Jak to nie widziałeś?Zapomniałeś o crystal west? znalazłam jej filmik:
Co prawda rąk nie prostuje do końca, ale za to mniej się buja niż ja-więc moim zdaniem technicznie jeśli porównać jej filmik i mój, jest ode mnie lepsza.Tyle,że dość wolno robi te kolejne powtórzenia-wygląda trochę tak,jakby męczyła te kolejne podciągnięcia, więc myślę,że gdybym miała z nią rywalizować w konkurencji typu max powtórzeń w określonym przedziale czasowym ( ale nie dłuższym niż minuta)to bym sobie raczej z nią poradziła-chociaż z drugiej strony kto wie w końcu filmik jest z 2009 roku...więc przez dwa lata na pewno się poprawiła.

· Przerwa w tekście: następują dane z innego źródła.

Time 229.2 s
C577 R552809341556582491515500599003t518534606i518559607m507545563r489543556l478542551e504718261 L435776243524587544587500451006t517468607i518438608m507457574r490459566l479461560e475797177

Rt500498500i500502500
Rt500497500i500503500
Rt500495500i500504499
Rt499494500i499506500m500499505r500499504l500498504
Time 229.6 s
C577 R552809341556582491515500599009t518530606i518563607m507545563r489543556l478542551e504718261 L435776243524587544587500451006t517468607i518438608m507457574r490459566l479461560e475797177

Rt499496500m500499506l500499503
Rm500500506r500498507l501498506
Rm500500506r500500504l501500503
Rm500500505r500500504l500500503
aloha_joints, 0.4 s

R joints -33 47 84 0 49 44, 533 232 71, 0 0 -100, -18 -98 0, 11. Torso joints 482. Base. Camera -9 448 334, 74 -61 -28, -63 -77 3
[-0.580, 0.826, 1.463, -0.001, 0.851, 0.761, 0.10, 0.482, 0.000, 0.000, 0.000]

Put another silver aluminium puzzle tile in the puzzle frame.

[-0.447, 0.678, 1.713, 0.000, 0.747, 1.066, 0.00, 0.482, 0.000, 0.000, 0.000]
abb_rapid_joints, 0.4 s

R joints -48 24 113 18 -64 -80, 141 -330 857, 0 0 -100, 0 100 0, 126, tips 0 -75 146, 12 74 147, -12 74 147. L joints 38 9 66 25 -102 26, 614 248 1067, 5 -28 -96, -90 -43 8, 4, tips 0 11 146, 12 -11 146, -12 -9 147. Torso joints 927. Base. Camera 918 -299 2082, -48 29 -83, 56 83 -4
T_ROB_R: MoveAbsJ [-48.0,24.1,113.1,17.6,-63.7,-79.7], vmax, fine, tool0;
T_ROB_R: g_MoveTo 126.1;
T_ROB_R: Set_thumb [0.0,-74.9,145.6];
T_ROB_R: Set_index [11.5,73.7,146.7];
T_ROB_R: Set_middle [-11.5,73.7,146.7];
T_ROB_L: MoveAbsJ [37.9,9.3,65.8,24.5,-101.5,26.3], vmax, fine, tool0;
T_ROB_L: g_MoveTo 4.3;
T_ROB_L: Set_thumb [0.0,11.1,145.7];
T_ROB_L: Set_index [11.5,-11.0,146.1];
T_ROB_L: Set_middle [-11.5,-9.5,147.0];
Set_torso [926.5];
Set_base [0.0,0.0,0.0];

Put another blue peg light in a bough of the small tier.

Dla odmiany ja drążek zaczęłam ćwiczyć na przełomie 2009/ 2010, początkowo m.in.z nastawieniem żeby pobić rekord pewnej znanej mi osobiście osoby, a potem tą panią(żeby było zabawniej to nie wiedziałam wtedy, że to mistrzyni-dowiedziałam się kilka dni temu z artykułu który mi przytoczyłeś )i w końcu dojść do 50 powtórzeń.